Additional fine-tuning of the structures at a local level can be done by providing custom values for the remaining 6 base-pair and 4 base-pair step parameters. You will be able to define one fixed value that will be used for every base-pair and base-pair step in the sequence. If you wish to vary the value at give base-pair steps you can upload your own version of the base-pair (step) parameter file that will be used for modeling. Alternatively you can upload another DNA structure, in PDB format, that will be used a starting model for the introduction of additional conformational changes.- The 3D models generated by 3D-DART can be used as starting structures for the macro-molecular docking program HADDOCK also developed in our group. The successful use of DNA in this program requires the structure file to have a fixed layout and an accompanying DNA-specific restraints file that defines several restraints to preserve the helical structure of the DNA during the docking process. If you make use of the HADDOCK server to do your docking than this will all be done automatically. For users that operate HADDOCK locally on their own computational infrastructure the 3D-DART server offers the additional option to properly format the PDB files of the generated models and generate a restraint file for them.

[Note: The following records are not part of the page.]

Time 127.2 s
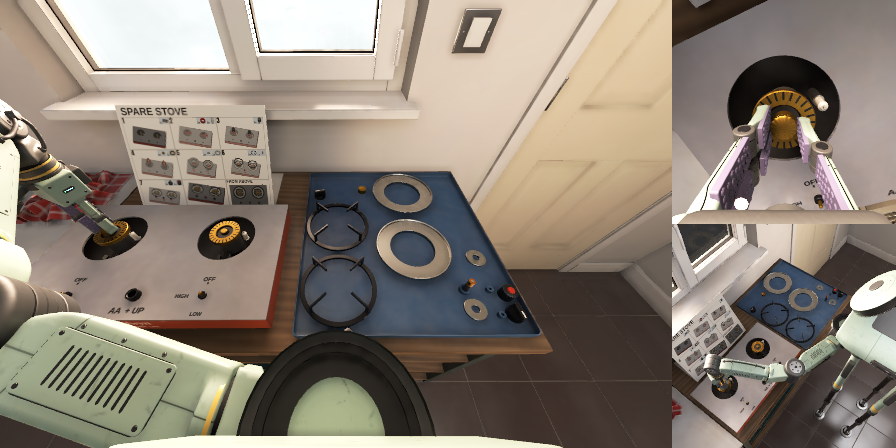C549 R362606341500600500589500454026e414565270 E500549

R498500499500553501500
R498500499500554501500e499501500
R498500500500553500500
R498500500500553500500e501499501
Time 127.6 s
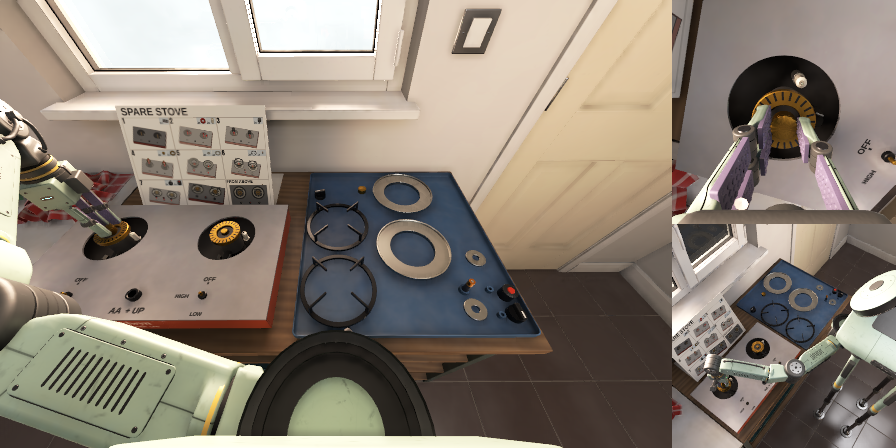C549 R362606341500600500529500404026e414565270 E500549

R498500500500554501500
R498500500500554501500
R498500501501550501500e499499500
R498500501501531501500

- Please NOTE: the global nucleic acid conformations introduced using this server rely on strict geometrical principles. Depending on your settings they do not have to reflect a energetically favorable conformation. For example: you can introduce a 90° bend between two base-pairs in a sequence. Visual inspection of the structure will however immediately show you that the sugar-phosphate backbone is broken in half.
- Step 1. Build Nucleic Acid structures
- The first step in the modeling process involves the definition of the source for the template base-pair(step) parameter file and the type of DNA used in modeling
- Give your structure a name: The name you provide here will be used for all generated structure or structure-related files. If no name is provided the default name "dna" or the name of the uploaded base-pair(step) parameter file will be used.

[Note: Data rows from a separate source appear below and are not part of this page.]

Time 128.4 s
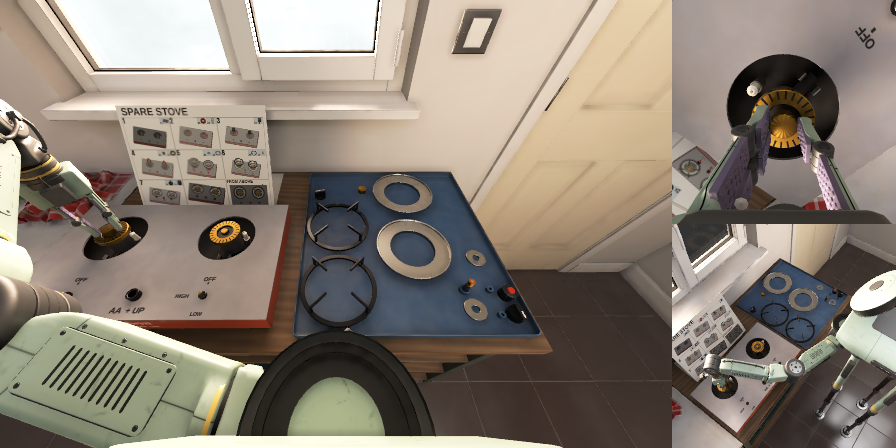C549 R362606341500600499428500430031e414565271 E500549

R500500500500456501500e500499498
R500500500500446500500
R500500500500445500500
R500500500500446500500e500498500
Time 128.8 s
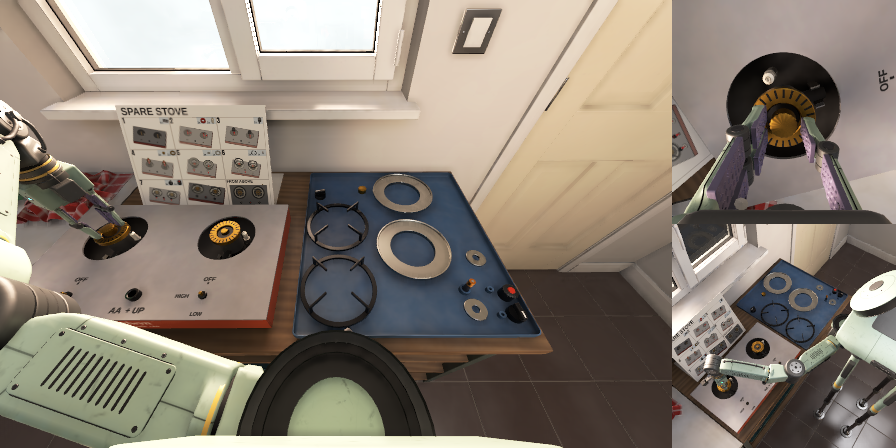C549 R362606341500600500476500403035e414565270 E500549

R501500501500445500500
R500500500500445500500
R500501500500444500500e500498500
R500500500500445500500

- Define the nucleic acid sequence (5'->3'): Enter the desired nucleic acid sequence using a one-letter notation for the bases (A,T,C and G). Both small case and capital letters are accepted. Non-supported base notations and white spaces will be ignored. The sequence will serve as the template strand in the 5'-3' direction.
- Number of repeats: State how many times you would like the defined sequence to be repeated. The default is 1
- Build from user defined parameter file:
If desired you can build models from a predefined base-pair(step) parameter file. De DNA structure will be rebuilt according to the
specification in this parameter file. Modifications that you make afterwards, like the introduction of a bend, will be introduced in the
structure in a non-destructive manner. That is, only the base-pair step parameter necessary to introduce the bend will be changed while all
other parameters will remain the same as in the uploaded parameter file.
The base-pair(step) parameter file is in a format as used by 3DNA. Figure 2 illustrates the layout of the parameter file. The first row indicates the total number of base-pairs in the structure. The third row indicates the 6 base-pair and 6 base-pair step parameters respectively. The following rows indicate the base-pair (1th column) and the values for the base-pair and base-pair step parameters. By convention the very first base-pair does not have a corresponding base-pair step associated to it and therefore the base-pair step parameters all bear the value 0.00. You can download an example file here for you to edit and experiment with. Figure 2. 3DNA style base-pair step parameter file - Build from PDB structure file You can upload a PDB structure file of a dsDNA containing system. The DNA in the system is analyzed and a base-pair(step) parameter file describing the conformation of the DNA is generated. This parameter file will subsequently serve as a starting point for the model generation procedure
- Nucleic acid type: Choose the type of double stranded nucleic acid you would like to build. Options are: BDNA, ADNA and NDB96. The NDB96 set includes base and C1´ atoms, without sugar-phosphate backbone. ADNA set uses C3´ -endo sugar-backbone conformation as defined by Leslie et al. (1980) fiber studies, but with a χ torsion angle of -157°, average of high resolution single crystal X-ray oligonucleotide structures. BDNA set is similarly defined as ADNA except for a C3´ -endo sugar fiber sugar-backbone conformation and the -108° χ torsion angle.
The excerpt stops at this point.